Therefore, the absence of augmenting paths characterizes maximum matchings.

59.6 Alternating Trees

Many matching algorithms build alternating trees.

Start from an unmatched vertex in $X$ . Explore alternating paths by:

Step	Edge Type
From unmatched level	Nonmatching edge
From matched level	Matching edge

The resulting structure alternates between unmatched and matched edges.

Alternating trees search systematically for augmenting paths.

If an unmatched vertex in $Y$ becomes reachable, an augmenting path has been found.

59.7 The Hungarian Perspective

Bipartite matching can be interpreted as an assignment problem.

Suppose:

Set	Meaning
$X$	Workers
$Y$	Jobs
Edge $xy$	Worker $x$ can perform job $y$

A matching assigns workers to distinct jobs.

A perfect matching assigns every worker exactly one job and every job exactly one worker.

Weighted versions assign costs or profits to edges and seek optimal assignments. These lead to the Hungarian algorithm and linear optimization theory.

59.8 Hall’s Theorem Revisited

Hall’s theorem completely characterizes when a bipartite graph contains a matching saturating $X$ .

Theorem 59.2. Hall’s Theorem.
A bipartite graph

G=(X \cup Y,E)

contains a matching saturating $X$ if and only if for every subset

A \subseteq X,

|N(A)| \ge |A|.

|N(A)| \ge |A|

Hall’s theorem is the structural foundation of bipartite matching theory.

59.9 Maximum Matching Algorithms

The simplest algorithm repeatedly searches for augmenting paths.

Augmenting-Path Algorithm

Start with an empty matching.
Search for an augmenting path.
If one exists, flip the path.
Repeat until no augmenting path exists.

By Berge’s lemma, the final matching is maximum.

Complexity

If each augmenting path search uses breadth-first search or depth-first search, then the running time is polynomial.
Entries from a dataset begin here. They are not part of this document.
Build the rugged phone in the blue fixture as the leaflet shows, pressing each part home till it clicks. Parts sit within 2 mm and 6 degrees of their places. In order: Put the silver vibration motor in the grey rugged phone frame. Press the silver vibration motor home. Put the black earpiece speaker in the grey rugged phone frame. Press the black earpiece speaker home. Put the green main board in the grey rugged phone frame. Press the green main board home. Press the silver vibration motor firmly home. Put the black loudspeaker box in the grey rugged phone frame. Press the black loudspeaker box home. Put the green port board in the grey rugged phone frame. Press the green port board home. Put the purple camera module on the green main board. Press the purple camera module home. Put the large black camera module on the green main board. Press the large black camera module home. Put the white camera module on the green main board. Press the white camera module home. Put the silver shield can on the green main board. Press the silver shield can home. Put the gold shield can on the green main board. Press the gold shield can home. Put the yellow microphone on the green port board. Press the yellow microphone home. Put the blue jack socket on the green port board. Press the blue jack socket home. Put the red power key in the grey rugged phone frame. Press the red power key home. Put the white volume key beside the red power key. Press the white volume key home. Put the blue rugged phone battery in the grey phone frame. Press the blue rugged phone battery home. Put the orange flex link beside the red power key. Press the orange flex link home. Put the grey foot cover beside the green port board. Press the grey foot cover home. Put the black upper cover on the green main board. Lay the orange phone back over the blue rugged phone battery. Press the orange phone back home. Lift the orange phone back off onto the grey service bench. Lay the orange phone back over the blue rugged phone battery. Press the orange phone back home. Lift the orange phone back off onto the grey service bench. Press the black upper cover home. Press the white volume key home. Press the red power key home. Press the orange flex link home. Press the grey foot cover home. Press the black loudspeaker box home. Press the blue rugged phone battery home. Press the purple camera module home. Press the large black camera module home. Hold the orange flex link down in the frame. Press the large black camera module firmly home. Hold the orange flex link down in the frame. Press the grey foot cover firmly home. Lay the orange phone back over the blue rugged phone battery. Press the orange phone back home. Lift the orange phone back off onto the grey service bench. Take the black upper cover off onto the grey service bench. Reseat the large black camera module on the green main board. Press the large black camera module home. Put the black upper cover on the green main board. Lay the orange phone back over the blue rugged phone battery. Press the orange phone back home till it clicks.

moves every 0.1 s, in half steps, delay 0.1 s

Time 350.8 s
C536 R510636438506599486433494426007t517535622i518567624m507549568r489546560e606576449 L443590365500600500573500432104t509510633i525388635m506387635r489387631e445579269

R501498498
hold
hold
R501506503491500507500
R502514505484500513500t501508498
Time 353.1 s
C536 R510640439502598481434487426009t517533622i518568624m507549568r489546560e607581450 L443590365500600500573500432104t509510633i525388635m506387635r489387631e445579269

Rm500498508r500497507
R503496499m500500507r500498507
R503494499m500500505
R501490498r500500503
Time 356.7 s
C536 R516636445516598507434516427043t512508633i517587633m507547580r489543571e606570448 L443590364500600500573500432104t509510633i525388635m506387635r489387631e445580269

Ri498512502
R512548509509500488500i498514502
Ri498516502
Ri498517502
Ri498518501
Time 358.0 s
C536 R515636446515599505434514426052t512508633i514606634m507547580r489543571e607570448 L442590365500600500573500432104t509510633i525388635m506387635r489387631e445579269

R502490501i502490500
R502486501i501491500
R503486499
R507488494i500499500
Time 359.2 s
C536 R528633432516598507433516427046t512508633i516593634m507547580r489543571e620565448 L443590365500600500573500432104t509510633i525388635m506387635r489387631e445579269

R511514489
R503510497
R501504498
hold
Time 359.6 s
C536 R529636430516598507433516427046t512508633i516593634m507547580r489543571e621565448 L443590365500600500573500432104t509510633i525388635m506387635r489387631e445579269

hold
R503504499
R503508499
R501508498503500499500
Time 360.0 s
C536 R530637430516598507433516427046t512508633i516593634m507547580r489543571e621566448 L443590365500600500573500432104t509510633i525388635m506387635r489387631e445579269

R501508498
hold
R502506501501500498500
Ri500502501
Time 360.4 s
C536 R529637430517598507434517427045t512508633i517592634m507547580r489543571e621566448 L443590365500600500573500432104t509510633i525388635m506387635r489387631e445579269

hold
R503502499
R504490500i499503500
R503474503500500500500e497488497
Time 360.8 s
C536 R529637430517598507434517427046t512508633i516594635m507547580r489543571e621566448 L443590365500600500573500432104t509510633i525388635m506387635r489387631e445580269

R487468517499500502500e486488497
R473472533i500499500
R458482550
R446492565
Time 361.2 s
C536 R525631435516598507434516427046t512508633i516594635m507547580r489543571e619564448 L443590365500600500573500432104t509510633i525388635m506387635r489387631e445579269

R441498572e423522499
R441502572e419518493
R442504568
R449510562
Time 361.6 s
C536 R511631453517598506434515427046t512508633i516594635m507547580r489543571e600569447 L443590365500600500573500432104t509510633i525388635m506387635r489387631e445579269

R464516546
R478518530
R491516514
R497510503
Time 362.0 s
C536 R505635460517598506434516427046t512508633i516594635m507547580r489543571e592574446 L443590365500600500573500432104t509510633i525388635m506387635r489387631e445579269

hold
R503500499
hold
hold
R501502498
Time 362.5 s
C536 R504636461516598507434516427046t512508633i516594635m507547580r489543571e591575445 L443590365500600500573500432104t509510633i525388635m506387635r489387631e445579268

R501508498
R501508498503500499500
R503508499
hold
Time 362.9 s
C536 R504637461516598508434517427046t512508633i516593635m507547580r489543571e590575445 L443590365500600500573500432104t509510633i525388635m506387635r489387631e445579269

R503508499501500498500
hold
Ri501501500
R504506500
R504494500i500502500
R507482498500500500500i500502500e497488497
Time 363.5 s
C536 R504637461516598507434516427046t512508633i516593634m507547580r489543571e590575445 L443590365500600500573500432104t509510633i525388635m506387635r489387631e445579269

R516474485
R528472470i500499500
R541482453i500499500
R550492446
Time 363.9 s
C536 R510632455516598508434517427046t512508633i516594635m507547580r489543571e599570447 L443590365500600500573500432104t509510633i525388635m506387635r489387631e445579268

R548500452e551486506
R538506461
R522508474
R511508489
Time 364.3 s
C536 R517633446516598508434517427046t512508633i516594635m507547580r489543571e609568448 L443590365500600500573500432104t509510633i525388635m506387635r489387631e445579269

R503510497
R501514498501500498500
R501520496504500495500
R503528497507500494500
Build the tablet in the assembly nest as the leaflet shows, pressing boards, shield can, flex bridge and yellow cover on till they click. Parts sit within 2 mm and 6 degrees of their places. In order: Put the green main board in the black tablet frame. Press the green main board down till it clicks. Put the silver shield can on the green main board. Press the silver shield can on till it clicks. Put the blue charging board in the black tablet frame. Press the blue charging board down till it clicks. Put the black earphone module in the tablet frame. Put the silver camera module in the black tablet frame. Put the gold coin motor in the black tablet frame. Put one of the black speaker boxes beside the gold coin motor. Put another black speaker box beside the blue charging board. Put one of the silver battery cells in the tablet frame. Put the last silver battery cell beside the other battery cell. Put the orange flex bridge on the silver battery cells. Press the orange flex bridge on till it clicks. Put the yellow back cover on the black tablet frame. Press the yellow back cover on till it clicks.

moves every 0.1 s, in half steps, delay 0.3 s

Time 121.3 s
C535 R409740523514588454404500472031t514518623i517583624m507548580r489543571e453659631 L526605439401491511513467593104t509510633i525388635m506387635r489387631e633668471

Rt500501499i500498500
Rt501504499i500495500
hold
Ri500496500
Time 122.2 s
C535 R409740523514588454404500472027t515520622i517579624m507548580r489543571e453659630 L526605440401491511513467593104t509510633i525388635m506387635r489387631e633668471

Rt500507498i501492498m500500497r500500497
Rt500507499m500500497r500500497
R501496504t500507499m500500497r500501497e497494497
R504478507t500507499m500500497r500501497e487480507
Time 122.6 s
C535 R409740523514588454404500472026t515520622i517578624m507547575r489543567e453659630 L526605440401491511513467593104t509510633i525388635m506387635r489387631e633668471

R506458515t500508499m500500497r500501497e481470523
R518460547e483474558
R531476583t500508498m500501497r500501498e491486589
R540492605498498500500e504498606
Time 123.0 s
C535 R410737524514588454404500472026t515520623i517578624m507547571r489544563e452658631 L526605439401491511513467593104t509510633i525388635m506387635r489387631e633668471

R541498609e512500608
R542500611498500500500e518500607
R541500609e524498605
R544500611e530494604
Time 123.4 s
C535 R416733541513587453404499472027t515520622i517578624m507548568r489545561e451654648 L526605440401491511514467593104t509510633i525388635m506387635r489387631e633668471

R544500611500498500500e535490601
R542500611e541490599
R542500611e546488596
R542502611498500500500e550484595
More advanced algorithms improve efficiency substantially.

59.10 The Hopcroft-Karp Algorithm

The Hopcroft-Karp algorithm is the standard algorithm for maximum bipartite matching. (en.wikipedia.org)

Instead of augmenting one path at a time, the algorithm finds many shortest augmenting paths simultaneously.

Main Idea

Use breadth-first search to construct layered levels.
Find a maximal collection of vertex-disjoint shortest augmenting paths.
Augment along all of them simultaneously.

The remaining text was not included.